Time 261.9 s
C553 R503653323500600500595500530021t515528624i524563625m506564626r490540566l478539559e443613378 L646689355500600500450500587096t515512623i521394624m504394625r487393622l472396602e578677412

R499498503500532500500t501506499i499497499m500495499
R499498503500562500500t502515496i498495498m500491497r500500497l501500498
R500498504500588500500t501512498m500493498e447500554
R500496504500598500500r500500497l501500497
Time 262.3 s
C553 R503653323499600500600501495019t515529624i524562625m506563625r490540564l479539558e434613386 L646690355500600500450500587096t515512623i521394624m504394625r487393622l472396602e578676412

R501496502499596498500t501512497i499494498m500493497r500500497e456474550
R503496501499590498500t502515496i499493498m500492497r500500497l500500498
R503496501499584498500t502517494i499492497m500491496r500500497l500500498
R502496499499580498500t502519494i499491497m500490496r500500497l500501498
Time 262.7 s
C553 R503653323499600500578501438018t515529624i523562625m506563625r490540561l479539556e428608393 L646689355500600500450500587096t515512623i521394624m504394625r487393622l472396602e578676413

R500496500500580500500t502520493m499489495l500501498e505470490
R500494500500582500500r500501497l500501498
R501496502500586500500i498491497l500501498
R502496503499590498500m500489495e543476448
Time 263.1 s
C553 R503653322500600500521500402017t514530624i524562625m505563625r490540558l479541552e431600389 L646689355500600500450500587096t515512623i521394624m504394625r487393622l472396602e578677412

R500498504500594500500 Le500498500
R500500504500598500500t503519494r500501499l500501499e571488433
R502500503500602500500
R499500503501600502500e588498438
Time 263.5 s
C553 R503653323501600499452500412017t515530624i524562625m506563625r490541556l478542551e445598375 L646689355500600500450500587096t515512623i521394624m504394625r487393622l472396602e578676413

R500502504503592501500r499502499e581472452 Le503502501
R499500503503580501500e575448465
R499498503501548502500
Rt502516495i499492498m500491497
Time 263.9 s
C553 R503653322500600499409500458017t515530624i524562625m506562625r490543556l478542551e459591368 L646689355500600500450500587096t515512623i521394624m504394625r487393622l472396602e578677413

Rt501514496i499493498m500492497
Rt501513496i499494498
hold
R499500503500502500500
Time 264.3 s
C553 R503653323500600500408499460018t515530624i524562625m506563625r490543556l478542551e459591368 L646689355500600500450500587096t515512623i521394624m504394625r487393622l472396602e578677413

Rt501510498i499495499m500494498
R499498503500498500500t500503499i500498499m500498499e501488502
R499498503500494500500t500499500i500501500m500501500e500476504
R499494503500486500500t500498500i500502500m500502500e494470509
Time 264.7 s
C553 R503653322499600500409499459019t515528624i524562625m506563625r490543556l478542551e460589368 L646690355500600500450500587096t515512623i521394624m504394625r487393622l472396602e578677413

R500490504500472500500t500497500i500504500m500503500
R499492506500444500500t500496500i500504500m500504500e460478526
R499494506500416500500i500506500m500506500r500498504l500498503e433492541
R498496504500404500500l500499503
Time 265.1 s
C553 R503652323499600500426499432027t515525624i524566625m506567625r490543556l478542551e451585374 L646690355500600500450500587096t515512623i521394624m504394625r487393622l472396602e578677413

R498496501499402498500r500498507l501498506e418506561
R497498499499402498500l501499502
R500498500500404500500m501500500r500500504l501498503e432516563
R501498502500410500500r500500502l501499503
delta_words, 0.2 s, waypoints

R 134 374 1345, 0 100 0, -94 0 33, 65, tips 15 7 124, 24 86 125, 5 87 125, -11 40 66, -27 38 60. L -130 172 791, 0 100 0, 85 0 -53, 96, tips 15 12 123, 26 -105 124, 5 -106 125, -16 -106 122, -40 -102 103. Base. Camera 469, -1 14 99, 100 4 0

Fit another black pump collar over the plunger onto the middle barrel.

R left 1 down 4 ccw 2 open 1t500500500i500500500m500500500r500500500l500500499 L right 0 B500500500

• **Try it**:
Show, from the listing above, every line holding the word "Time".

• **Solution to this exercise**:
Time 261.9 s
Time 262.3 s
Time 262.7 s
Time 263.1 s
Time 263.5 s
Time 263.9 s
Time 264.3 s
Time 264.7 s
Time 265.1 s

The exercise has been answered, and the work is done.